The Mudcat Café TM
Thread #103348   Message #2103907
Posted By: Barry Finn
16-Jul-07 - 02:01 AM
Thread Name: BS: Heed heat.
Subject: RE: BS: Heed heat.
Why once when we were working on this old nasty coal tar pitch roof an the heat was getting so bad that when we tried to cut it up with axes the axe just sunk seven an' half inches into a pool of black gum & it took 4 men to move the handles back & forth, the axe handles they just broke. We was sweatin so bad that around the holes cut by the axes ponding water was starting to build up. After a while we was standing ankle deep in salt sweat, the water cooler was dry for all of us soaking our T-shirts in it an wrapping our heads with them just to keep from burning up & with us soaking our eyes. Coal tar pitch gives off sulfur fumes & burns your eyes bad. Now it always been an unwritten rule that once you open up a roof nobody goes home until the roofs finished & tight. Well we were threaten mutiny & murder our aces were getting redder than the sun & twice as hot but rules were rules besides walking off the roof once opened could get you blackballed. Meanwhile, guys were still working in the middle of that sweat puddle trying to pull the axe heads out when suddenly with a woash & a suck the axe heads pooped out.
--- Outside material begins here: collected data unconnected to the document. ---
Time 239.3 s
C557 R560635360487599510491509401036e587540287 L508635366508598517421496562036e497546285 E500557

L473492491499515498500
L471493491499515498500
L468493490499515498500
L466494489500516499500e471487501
Well the the coal tar pitch was so soft with the heat, (we'd normally heat it up in a kettle to 450 degrees, regular tar 525 to work it) that the holes caused by he axes just filled back in on themselves with running pitch & we noticed that none of the sweat water was leaking into the building. Like a flash we all looked at each other with the same light bulbs going on over all our heads. The roof wasn't open & was tight after all. Yup, we all quit work for the day, it was 102 on the gound but the temp on the roof we never did know cause the roof thermometer only went as high as 120 (it's always beeen a known fact that the temp on the roof is usually a min of 15 degrees higher than on the ground). Anyway, when I got home my wife asked me if we'd take the kids to the beach & lay about in the sand.

Always have lots of water & gator-aide, (leck-er-lites or some such things). Have an aloe plant handy for the burns, an keep your head covered, cold & wet with a soaked T-shirt, preferably someone else's.